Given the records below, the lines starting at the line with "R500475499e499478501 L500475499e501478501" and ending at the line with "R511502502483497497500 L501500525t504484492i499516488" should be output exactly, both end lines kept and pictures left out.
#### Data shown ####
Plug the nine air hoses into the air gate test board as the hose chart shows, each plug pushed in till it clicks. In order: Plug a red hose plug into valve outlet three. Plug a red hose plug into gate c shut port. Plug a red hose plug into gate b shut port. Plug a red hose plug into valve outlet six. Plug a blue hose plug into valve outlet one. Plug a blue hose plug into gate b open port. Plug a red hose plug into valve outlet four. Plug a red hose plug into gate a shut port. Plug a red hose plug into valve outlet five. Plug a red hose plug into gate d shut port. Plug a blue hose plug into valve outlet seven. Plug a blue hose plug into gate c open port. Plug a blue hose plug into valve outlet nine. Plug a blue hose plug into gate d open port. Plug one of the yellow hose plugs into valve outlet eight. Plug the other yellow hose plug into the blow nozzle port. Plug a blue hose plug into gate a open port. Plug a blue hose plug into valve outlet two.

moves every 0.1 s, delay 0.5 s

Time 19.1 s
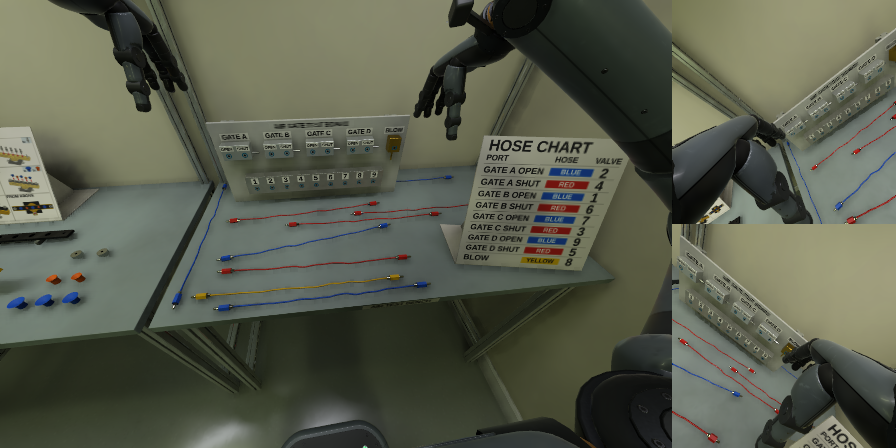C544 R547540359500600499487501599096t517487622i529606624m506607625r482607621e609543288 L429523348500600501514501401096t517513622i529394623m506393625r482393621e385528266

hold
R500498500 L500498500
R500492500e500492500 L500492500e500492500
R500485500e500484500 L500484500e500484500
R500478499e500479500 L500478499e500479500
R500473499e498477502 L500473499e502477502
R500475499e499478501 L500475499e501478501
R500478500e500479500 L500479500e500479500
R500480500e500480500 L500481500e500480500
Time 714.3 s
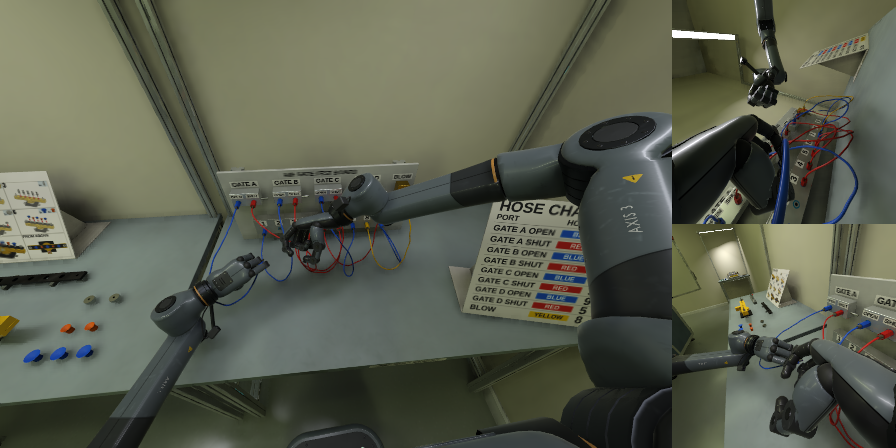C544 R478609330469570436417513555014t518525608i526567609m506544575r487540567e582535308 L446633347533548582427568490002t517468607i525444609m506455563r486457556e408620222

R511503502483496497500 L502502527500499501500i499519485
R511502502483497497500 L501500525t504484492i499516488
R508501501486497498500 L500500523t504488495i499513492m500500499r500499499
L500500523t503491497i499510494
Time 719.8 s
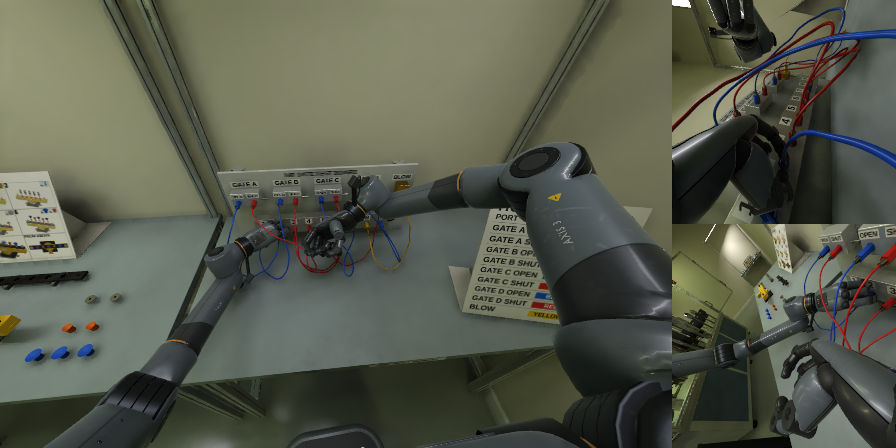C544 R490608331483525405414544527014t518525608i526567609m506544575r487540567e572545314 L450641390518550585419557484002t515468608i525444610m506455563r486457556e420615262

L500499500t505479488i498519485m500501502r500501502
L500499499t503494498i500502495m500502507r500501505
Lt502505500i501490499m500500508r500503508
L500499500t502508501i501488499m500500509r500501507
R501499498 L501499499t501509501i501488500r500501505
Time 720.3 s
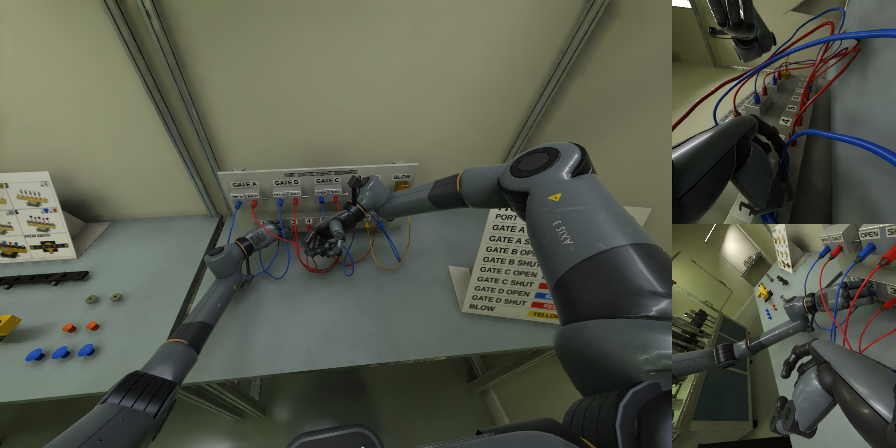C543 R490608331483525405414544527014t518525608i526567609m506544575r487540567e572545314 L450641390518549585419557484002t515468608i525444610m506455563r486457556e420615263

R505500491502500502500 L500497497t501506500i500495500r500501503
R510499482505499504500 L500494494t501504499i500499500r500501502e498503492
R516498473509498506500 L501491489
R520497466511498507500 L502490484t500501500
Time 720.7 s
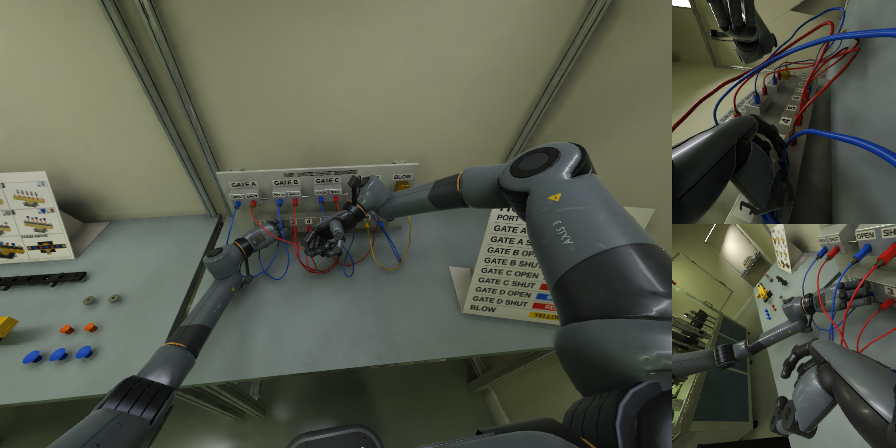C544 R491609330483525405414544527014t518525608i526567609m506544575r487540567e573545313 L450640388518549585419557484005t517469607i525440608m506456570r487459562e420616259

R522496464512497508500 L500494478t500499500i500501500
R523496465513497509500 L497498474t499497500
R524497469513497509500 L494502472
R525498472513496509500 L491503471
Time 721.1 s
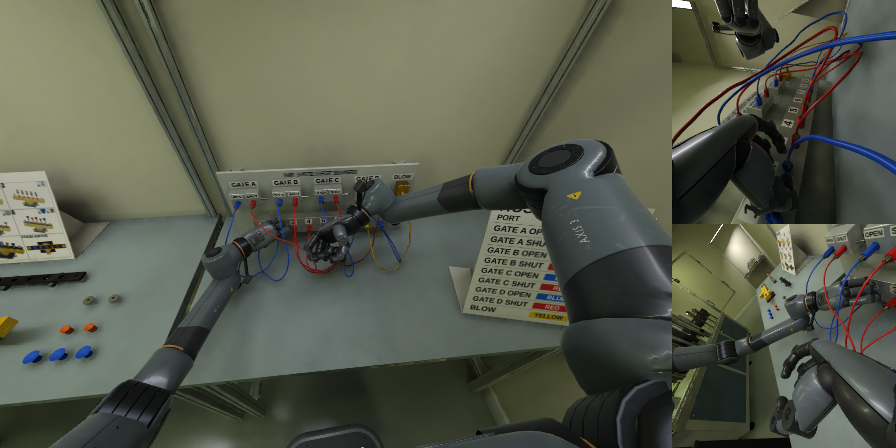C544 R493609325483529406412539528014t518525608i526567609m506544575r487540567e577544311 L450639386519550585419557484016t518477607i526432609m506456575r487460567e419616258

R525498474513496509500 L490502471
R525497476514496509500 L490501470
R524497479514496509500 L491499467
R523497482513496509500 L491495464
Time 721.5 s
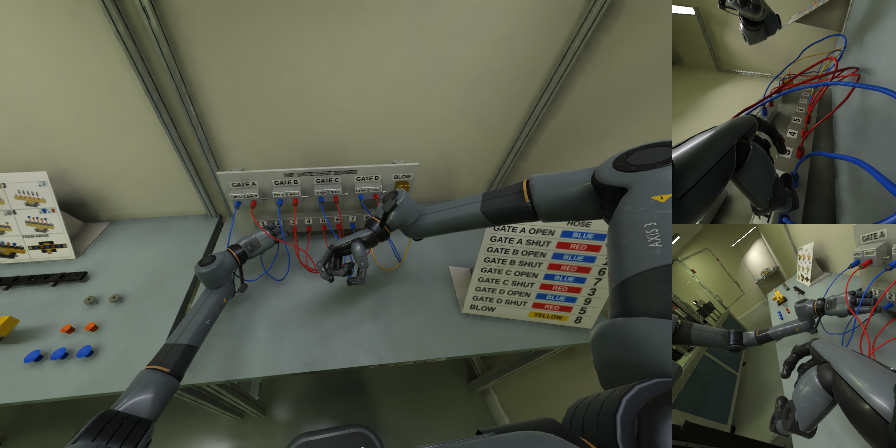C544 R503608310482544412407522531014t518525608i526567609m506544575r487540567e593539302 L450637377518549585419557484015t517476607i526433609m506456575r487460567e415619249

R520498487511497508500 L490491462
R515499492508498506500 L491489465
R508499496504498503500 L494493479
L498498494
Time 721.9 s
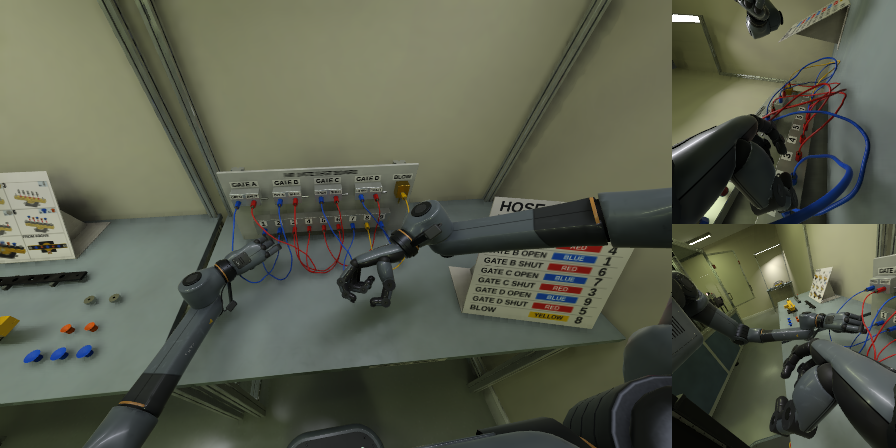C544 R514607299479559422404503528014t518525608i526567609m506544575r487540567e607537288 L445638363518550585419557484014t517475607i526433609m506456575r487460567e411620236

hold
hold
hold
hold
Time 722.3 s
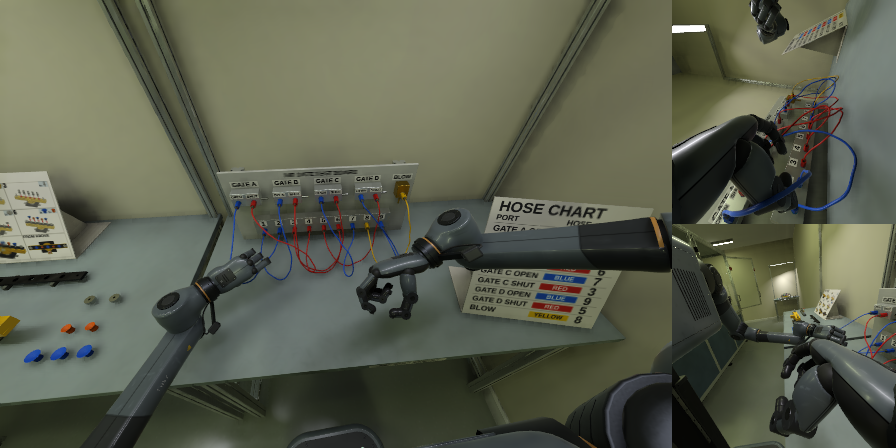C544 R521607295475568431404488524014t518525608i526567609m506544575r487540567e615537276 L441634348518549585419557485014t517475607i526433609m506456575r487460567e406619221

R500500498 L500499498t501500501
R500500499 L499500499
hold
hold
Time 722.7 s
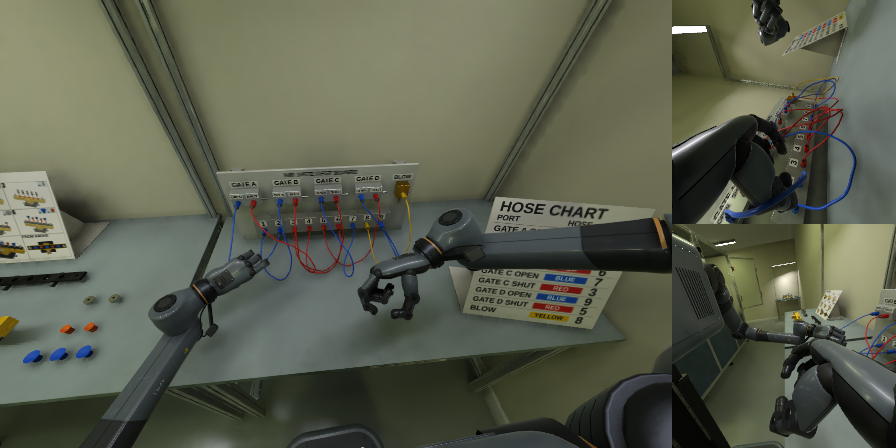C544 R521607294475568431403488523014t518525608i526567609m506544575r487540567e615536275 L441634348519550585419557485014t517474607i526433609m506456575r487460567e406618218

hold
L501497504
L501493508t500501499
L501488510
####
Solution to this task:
R500475499e499478501 L500475499e501478501
R500478500e500479500 L500479500e500479500
R500480500e500480500 L500481500e500480500
Time 714.3 s
C544 R478609330469570436417513555014t518525608i526567609m506544575r487540567e582535308 L446633347533548582427568490002t517468607i525444609m506455563r486457556e408620222

R511503502483496497500 L502502527500499501500i499519485
R511502502483497497500 L501500525t504484492i499516488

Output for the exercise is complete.